Die Tunesierin Neila Akrimi leitet seit der tunesischen Revolution das International Development Center for the Innovative Local Governance (CILG), ein internationales Entwicklungszentrum für lokale Regierungsführung, das sich auf kommunale Regierungsführung im Nahen Osten und im Nordafrika spezialisiert hat. Ziel kommunaler Entwicklungsarbeit ist die Förderung dezentraler Strukturen – ein Novum nach Jahrzehnten der Diktatur. Der repressive Zentralismus hat vernachlässigte Regionen und entmündigte Bürger hinterlassen. Regionale und kommunale Strukturen aufzubauen ist daher eine Grundvoraussetzung für Demokratisierungsprozesse und Beteiligung. Was kann Tunesien dabei von der EU übernehmen und was nicht?

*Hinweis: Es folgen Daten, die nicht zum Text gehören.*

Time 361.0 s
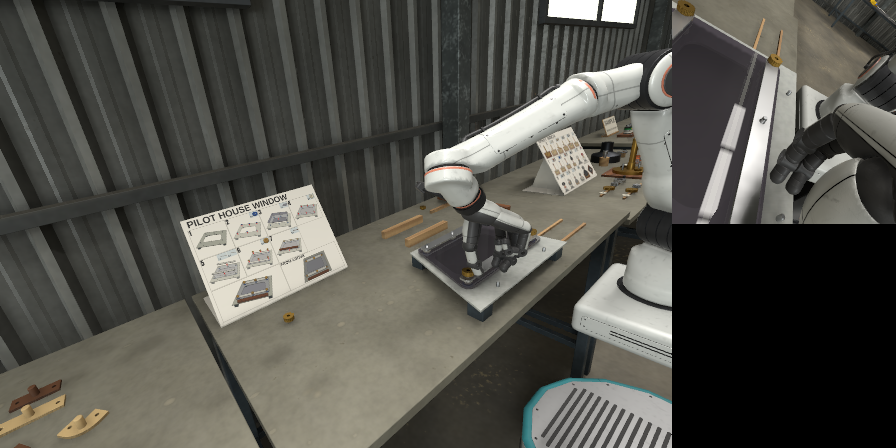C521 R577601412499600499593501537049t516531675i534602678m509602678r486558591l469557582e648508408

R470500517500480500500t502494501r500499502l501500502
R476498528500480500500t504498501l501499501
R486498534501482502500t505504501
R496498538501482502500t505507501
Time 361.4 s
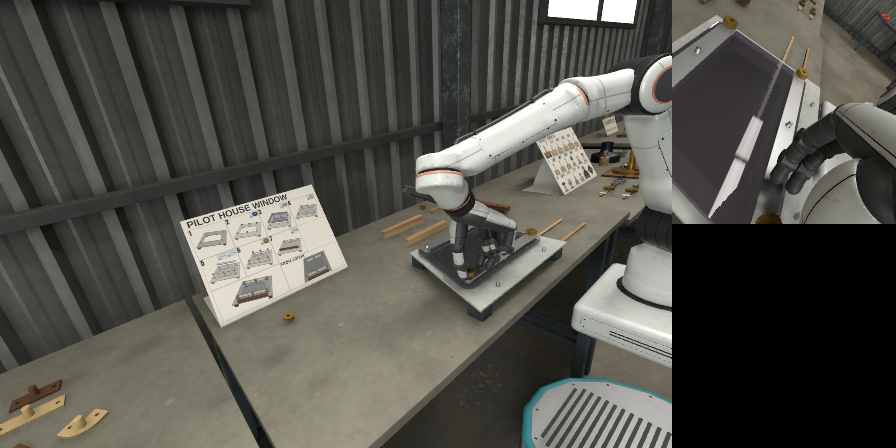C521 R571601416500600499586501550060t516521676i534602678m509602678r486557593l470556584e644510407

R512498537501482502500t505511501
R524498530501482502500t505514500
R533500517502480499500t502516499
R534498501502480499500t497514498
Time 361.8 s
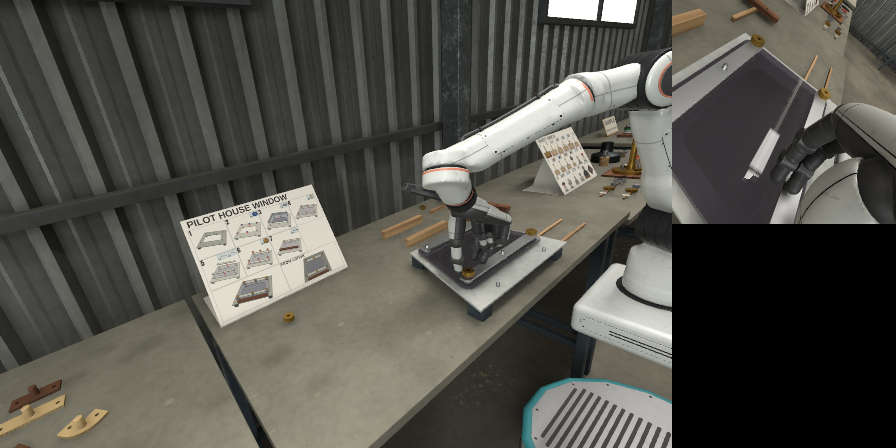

Europa kann und muss helfen. Denn instabil sind nicht nur die südlichen Mittelmeeranrainer

Die konkrete Zusammenarbeit Deutschlands mit Maghreb und Maschrek im Bereich kommunaler Strukturen kennt Meinolf Spiekermann von der GIZ, das den Demokratieprozess „von unten“ vor allem in Tunesien unterstützt. Seit 2001 hilft er BürgerInnen in Syrien, Tunesien und Marokko bei der Sanierung von Städten und bei der Emanzipation von zentralstaatlicher Bevormundung. Nach einer langen Geschichte des Zentralismus sieht er in der Neugestaltung des Verhältnisses von Zivilgesellschaft und Kommunalverwaltungen nichts weniger als einen „politischen Kulturwandel“ und sagt: „Die Leute in den Kommunalverwaltungen müssen nach der Revolution in Tunesien die Einwohner erstmals als Bürger sehen. Und die Menschen haben erstmals die Möglichkeit, sich als Bürger zu engagieren, Rechte wahrzunehmen, Politik mitzugestalten. Es geht um aktive Beteiligung und Verantwortung.“

Elisabeth Botsch von der Europäischen Akademie Berlin leitet das Projekt „Baladiya – neue Wege in der Stadtentwicklung“. Dazu lädt sie Stadtplaner und Verwalter aus Tunesien und Marokko zu einem mehrwöchigen Kompetenz-Seminar nach Berlin ein, wo sie untereinander und mit deutschen Stadtentwicklungsexperten diskutieren.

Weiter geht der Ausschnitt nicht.